Retrieving chemical and structural properties of nanomaterials through synchrotron x-ray diffraction techniques

Abstract

This thesis presents a study about crystalline semiconductor nanostructures using x-ray diffraction techniques, mainly resonant (anomalous) x-ray diffraction, in order to determine structural and chemical properties of these structures. Our first experimental result is a study about In(Mn)As islands grown under controlled Mn flux on the top of GaAs(001) substrates. Adding distinct amounts of Mn on the growth process makes the In(Mn)As islands allocate the metallic atoms in different sites, which can be substitutional or interstitial. Performing x-ray diffraction measurements on these nanostructures, using photons with energy near the Mn-K absorption edge, it is possible to verify quantitatively their chemical concentration, and also which site is being occupied. Each possible site has its own signature on different reflections and, with the right choice of reflections, one can determine, unambiguously, the percentage of occupied sites. The second study applies resonant x-ray diffraction on nanostructures of Ge grown on Si (substrate) with different miscut angles with respect to the (001) direction. It is well known from the literature that Ge can grown on Si as domes or superdomes, depending on the amount of Ge content.
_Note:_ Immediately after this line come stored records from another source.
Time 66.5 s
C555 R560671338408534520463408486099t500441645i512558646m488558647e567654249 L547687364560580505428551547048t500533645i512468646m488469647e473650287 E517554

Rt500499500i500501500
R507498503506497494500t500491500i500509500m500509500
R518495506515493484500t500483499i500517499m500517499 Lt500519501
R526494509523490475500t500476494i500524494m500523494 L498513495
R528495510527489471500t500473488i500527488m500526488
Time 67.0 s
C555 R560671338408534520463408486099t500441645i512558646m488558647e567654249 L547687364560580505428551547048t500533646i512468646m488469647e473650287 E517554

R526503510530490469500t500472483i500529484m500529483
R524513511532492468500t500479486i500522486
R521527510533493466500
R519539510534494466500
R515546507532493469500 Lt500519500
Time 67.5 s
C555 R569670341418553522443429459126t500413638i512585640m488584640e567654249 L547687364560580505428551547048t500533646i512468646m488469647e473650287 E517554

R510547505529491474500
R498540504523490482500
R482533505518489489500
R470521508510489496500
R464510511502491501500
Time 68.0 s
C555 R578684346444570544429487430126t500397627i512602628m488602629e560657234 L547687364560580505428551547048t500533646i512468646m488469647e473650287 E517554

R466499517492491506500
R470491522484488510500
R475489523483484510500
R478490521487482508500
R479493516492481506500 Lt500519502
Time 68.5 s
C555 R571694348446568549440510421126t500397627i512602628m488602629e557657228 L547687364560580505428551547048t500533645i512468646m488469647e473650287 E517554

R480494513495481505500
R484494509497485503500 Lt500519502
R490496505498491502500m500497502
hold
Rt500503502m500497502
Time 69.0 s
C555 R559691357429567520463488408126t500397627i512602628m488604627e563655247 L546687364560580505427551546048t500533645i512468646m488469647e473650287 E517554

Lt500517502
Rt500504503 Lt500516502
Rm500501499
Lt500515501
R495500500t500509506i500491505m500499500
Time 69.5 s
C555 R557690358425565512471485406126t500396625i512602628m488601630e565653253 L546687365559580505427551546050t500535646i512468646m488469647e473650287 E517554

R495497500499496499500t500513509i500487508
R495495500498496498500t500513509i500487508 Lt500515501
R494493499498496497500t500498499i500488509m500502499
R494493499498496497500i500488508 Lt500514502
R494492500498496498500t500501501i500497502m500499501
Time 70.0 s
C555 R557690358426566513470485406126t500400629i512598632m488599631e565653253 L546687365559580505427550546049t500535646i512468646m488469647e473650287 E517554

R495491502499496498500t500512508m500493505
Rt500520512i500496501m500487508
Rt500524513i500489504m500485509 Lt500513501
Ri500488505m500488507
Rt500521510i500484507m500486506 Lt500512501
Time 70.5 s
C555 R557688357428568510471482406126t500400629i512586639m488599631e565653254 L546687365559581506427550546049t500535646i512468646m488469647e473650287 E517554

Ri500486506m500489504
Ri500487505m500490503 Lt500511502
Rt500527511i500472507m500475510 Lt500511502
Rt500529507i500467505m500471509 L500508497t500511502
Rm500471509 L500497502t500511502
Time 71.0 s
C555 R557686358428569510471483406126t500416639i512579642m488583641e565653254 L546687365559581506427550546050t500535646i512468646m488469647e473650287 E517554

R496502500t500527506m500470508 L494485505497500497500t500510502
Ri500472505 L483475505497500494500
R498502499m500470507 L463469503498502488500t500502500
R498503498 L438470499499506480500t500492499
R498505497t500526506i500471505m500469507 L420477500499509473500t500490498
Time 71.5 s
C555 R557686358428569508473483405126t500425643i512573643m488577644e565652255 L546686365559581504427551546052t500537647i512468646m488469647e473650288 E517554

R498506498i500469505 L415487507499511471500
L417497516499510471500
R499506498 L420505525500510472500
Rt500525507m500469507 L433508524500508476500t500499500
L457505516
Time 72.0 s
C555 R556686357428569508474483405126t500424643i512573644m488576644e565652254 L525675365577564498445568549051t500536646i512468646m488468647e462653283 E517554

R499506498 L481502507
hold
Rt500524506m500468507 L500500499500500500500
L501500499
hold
It is also known that a miscut angle can affect the growth dynamics, as it changes the internal composition of the structures. The quantitative study of the domes/superdomes composition carried out there connects its chemical properties with the effects observed by x-ray diffraction due to the miscut. Finally, we also present a study of InGaAs islands on top of an ultrathin GaAs(001) membrane. Nano-focused x-ray diffraction measurements allows the determination of the strain status on isolated islands, helping to understand the structural changes on the membrane after releasing it from the substrate where it was originally grown.